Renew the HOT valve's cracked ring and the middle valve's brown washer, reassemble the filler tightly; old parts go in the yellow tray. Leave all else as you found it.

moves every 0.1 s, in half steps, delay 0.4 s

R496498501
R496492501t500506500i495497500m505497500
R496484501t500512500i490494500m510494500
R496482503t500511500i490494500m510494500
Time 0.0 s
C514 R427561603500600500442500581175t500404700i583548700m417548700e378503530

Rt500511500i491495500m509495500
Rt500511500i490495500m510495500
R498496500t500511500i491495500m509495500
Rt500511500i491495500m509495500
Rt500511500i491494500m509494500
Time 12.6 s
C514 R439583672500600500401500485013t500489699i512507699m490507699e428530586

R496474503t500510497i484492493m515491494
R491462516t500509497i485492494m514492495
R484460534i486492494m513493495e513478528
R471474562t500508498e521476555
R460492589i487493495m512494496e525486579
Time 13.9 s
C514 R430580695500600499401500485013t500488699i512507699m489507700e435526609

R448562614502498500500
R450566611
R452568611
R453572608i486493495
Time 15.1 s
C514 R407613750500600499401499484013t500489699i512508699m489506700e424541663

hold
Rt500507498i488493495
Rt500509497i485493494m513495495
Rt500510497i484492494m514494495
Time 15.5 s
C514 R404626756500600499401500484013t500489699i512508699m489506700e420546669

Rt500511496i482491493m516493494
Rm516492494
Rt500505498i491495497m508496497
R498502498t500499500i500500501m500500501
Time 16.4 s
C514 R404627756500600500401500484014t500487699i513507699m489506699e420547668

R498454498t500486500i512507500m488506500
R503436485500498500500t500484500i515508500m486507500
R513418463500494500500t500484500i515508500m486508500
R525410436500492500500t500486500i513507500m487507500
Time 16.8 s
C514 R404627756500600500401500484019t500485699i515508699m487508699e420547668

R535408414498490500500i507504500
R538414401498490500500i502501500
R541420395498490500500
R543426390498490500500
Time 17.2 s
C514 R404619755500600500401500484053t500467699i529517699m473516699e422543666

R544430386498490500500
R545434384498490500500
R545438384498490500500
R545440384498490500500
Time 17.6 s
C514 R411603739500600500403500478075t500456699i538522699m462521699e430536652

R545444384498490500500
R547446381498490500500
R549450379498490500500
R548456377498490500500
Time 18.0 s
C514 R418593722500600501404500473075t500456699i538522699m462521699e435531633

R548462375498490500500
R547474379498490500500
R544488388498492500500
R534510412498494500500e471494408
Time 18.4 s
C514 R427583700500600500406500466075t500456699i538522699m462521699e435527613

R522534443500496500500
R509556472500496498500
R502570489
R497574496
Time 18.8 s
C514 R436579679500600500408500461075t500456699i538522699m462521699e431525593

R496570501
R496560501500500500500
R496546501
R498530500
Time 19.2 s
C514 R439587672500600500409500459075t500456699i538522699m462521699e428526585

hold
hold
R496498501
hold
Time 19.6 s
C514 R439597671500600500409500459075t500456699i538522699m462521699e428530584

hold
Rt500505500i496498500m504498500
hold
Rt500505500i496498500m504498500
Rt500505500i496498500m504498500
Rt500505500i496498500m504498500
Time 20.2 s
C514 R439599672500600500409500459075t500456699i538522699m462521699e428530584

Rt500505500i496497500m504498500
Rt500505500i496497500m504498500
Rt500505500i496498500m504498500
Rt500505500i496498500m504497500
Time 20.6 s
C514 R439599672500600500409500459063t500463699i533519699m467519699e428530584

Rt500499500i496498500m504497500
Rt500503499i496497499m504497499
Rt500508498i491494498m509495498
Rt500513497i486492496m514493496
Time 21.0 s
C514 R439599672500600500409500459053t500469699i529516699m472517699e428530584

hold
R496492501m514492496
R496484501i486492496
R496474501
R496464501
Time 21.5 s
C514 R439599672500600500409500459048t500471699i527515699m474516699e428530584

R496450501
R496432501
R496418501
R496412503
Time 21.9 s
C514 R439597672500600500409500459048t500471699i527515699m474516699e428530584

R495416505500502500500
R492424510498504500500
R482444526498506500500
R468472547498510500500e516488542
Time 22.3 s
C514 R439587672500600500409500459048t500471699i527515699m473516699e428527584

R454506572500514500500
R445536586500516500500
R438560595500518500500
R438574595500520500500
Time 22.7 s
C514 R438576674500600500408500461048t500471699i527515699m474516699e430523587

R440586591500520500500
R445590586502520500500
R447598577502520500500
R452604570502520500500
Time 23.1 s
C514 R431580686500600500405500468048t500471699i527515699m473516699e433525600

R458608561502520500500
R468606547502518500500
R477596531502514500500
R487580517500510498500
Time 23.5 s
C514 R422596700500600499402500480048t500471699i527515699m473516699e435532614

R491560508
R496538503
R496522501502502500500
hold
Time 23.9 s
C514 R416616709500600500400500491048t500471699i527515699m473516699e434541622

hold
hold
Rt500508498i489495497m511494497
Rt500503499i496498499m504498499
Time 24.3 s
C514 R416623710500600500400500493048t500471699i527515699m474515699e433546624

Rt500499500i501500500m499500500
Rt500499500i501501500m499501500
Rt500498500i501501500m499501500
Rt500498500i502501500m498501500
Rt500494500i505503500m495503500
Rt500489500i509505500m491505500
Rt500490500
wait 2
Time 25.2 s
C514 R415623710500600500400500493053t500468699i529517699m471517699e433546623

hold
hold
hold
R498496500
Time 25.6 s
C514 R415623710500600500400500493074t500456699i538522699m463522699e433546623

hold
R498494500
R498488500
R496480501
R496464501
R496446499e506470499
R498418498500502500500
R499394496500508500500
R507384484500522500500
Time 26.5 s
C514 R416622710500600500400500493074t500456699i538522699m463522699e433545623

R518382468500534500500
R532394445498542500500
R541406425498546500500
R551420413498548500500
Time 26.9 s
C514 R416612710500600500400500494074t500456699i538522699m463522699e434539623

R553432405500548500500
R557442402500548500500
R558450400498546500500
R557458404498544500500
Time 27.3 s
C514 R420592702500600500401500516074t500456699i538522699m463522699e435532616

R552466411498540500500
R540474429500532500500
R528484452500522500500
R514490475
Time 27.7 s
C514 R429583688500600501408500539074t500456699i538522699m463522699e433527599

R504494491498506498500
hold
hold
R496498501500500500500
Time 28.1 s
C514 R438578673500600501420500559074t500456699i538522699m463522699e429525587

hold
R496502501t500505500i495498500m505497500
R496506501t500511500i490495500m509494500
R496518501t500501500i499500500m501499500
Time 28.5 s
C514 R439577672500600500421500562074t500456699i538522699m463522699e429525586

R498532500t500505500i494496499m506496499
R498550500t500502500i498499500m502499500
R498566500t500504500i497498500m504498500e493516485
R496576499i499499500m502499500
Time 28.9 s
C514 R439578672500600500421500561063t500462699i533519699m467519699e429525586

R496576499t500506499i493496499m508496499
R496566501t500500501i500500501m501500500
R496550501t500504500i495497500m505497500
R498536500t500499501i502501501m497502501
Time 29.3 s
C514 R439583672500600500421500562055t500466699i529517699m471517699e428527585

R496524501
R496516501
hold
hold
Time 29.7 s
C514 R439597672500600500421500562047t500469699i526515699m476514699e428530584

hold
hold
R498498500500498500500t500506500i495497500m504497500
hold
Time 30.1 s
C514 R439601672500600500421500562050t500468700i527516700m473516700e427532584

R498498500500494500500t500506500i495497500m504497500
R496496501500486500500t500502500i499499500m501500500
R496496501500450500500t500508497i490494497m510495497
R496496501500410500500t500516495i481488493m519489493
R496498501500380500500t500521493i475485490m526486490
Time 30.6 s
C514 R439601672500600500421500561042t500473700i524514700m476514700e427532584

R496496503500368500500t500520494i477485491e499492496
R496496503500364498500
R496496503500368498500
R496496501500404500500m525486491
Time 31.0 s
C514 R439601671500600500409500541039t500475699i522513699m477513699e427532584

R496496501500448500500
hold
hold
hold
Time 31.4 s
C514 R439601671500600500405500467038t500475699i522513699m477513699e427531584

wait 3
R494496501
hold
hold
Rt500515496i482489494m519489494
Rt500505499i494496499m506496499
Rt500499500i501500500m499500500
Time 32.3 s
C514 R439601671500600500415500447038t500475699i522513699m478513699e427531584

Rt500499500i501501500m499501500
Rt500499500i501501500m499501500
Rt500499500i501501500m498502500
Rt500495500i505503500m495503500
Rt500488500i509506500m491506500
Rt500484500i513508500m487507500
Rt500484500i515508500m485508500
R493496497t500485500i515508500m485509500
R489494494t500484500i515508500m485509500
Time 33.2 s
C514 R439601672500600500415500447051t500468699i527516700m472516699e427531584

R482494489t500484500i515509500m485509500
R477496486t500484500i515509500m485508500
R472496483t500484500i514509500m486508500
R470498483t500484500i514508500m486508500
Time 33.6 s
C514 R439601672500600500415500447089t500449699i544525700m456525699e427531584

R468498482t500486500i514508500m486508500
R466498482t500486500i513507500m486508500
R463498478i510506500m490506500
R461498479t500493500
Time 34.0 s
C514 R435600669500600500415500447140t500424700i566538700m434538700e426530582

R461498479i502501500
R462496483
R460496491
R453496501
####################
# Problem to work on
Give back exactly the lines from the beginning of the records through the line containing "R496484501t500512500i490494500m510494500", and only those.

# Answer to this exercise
Renew the HOT valve's cracked ring and the middle valve's brown washer, reassemble the filler tightly; old parts go in the yellow tray. Leave all else as you found it.

moves every 0.1 s, in half steps, delay 0.4 s

R496498501
R496492501t500506500i495497500m505497500
R496484501t500512500i490494500m510494500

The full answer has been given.